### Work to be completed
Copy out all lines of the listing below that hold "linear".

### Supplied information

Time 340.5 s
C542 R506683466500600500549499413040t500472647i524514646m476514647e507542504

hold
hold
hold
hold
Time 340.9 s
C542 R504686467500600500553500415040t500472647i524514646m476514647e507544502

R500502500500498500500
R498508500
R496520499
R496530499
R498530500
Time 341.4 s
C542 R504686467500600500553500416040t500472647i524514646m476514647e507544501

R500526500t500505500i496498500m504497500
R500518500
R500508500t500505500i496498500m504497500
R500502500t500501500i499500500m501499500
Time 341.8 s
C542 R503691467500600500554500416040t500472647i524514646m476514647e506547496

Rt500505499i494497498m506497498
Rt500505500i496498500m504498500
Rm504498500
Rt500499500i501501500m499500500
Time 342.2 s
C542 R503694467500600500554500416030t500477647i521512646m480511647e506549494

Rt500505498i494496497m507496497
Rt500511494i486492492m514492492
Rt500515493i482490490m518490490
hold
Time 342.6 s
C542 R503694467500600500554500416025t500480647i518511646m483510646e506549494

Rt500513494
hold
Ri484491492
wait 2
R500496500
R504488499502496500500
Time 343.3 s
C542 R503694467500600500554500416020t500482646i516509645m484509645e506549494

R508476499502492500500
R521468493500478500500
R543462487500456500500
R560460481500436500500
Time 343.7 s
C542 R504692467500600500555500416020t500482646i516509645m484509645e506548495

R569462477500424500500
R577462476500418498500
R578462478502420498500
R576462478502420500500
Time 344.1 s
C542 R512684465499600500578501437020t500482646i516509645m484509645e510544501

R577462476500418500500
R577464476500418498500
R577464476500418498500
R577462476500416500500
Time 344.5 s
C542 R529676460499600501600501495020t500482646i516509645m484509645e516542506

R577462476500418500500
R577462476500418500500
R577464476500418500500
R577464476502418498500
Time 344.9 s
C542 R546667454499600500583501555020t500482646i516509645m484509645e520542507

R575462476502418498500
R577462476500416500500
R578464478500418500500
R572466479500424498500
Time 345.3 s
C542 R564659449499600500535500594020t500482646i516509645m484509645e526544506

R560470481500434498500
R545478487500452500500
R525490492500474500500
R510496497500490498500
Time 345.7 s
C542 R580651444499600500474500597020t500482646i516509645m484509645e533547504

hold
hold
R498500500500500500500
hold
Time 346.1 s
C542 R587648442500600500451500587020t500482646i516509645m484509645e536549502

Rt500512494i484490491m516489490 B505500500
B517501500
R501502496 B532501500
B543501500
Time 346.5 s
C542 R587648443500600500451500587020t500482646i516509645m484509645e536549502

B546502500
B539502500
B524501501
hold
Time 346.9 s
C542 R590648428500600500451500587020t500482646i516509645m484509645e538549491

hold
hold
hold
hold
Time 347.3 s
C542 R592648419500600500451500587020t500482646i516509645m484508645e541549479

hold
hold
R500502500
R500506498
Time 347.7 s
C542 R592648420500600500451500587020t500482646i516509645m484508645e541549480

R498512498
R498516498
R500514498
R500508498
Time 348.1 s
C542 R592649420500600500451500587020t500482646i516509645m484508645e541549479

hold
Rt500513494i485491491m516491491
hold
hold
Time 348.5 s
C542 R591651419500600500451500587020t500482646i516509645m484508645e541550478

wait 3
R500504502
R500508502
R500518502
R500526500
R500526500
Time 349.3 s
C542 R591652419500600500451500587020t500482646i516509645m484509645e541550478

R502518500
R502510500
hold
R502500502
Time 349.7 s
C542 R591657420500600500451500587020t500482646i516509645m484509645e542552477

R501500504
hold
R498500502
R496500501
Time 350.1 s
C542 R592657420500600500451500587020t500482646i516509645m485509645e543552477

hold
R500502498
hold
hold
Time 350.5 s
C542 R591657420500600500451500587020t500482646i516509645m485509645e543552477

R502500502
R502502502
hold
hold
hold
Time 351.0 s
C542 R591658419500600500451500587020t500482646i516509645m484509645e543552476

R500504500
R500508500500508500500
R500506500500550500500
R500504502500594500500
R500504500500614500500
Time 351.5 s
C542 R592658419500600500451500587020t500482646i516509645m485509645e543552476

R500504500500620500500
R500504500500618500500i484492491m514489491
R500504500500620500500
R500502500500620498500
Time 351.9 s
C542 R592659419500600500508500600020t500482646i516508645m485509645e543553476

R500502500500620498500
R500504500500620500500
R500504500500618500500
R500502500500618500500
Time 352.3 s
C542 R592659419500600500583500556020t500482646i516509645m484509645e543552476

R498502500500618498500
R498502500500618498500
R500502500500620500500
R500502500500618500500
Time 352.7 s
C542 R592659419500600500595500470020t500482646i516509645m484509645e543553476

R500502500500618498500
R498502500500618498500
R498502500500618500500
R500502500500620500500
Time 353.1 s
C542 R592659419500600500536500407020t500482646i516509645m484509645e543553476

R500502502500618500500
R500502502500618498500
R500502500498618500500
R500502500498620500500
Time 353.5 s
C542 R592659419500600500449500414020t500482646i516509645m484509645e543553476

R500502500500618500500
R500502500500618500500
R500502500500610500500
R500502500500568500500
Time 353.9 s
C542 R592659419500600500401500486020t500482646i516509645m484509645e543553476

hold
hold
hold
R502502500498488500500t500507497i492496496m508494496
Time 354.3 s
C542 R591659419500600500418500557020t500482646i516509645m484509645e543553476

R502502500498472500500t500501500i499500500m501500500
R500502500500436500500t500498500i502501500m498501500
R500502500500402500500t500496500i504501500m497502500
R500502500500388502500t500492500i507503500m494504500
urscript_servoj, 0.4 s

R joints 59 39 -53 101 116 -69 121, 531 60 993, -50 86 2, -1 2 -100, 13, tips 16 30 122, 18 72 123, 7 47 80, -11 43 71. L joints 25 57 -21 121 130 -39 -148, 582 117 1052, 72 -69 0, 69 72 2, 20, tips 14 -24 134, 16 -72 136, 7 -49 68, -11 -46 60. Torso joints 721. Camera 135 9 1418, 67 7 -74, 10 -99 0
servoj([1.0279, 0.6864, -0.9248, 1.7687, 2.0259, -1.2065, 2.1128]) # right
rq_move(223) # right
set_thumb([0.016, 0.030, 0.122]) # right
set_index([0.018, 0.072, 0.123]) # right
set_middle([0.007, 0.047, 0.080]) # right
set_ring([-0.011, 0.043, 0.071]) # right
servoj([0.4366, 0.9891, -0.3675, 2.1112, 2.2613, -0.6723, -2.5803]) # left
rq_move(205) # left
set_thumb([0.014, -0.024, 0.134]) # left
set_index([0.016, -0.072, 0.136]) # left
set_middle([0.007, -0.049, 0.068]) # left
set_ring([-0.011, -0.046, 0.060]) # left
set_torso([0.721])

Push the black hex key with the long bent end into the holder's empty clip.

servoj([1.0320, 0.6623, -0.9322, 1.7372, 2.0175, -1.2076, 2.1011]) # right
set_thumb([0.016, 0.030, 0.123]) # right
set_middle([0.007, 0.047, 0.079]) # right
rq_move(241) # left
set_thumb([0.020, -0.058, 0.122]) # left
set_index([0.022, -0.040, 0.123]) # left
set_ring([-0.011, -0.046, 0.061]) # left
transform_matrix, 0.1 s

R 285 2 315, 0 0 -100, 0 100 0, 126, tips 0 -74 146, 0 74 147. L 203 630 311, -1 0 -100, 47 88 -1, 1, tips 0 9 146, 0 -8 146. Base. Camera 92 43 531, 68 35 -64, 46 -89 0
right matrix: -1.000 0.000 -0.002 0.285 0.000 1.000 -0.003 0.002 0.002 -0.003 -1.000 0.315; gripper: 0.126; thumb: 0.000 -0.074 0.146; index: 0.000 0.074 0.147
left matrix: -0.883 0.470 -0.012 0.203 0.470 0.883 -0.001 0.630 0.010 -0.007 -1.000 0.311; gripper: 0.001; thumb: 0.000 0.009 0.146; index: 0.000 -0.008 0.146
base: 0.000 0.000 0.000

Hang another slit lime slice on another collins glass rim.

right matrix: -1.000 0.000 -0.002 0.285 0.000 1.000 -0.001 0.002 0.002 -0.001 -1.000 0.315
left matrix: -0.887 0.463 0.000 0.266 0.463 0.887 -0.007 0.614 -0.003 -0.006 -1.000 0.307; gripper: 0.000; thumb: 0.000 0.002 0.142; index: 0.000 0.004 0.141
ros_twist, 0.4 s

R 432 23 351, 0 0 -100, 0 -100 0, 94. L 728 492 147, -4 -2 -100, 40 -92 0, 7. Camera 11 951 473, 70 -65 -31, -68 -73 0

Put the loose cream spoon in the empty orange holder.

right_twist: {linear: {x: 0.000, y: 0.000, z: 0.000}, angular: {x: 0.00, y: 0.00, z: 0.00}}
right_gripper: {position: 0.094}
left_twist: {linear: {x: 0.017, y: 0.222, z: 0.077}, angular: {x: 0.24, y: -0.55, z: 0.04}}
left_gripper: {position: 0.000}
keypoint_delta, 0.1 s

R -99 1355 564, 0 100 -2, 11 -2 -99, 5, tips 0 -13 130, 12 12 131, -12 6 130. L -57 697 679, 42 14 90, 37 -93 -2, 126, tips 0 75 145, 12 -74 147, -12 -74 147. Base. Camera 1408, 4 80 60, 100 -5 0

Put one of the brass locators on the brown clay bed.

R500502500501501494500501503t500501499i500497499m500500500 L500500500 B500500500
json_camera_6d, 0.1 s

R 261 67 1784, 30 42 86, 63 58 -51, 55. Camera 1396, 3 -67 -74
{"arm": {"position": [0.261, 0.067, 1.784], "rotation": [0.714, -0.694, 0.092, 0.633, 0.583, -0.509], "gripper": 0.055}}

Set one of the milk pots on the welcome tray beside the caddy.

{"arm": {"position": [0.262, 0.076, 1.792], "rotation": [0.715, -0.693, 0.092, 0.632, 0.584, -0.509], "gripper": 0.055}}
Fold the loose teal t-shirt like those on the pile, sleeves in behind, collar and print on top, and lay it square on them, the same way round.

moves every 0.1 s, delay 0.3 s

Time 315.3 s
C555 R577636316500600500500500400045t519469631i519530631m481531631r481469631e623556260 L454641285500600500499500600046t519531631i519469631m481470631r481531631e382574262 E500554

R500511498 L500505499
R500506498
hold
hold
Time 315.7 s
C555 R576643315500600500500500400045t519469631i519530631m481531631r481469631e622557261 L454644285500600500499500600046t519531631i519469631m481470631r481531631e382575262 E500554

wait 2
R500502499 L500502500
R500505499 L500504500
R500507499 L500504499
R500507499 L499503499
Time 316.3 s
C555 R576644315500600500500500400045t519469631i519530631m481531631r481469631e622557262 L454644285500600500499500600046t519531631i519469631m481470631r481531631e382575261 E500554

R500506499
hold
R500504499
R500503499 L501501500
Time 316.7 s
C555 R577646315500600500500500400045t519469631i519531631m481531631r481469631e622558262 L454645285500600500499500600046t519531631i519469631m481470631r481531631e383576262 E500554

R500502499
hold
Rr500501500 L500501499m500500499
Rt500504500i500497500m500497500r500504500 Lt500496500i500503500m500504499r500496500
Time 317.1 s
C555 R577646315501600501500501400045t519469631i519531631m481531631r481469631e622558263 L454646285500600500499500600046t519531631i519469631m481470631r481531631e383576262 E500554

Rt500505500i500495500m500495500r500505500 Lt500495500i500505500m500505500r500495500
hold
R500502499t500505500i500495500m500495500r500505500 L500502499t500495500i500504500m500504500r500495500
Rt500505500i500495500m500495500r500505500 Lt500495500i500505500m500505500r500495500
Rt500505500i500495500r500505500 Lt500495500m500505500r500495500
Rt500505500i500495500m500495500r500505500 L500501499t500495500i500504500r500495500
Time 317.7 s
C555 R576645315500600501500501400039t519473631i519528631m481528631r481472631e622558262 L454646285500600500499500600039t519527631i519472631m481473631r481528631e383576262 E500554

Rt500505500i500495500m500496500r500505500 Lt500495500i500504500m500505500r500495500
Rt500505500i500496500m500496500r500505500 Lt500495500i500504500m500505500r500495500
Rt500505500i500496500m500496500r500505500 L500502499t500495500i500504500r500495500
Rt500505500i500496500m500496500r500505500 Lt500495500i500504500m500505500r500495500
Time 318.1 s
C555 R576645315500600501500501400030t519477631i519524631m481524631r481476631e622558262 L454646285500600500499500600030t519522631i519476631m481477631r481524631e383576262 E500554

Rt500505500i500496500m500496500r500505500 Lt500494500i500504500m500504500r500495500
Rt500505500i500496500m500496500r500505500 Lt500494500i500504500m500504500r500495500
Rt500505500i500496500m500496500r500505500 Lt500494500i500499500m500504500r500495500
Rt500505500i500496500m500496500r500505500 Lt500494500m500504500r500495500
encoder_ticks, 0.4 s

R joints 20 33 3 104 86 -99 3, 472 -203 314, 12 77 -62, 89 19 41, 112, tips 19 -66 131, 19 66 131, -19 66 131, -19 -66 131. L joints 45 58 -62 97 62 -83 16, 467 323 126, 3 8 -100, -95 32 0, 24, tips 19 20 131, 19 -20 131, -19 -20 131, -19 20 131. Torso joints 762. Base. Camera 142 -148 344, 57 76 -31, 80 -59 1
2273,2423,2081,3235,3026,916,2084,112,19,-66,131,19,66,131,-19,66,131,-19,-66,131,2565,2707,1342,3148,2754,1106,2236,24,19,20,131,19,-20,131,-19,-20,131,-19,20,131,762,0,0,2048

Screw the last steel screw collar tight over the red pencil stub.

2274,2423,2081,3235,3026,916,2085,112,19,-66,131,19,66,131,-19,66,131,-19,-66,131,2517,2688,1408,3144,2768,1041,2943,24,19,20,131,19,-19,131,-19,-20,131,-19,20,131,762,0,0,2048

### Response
right_twist: {linear: {x: 0.000, y: 0.000, z: 0.000}, angular: {x: 0.00, y: 0.00, z: 0.00}}
left_twist: {linear: {x: 0.017, y: 0.222, z: 0.077}, angular: {x: 0.24, y: -0.55, z: 0.04}}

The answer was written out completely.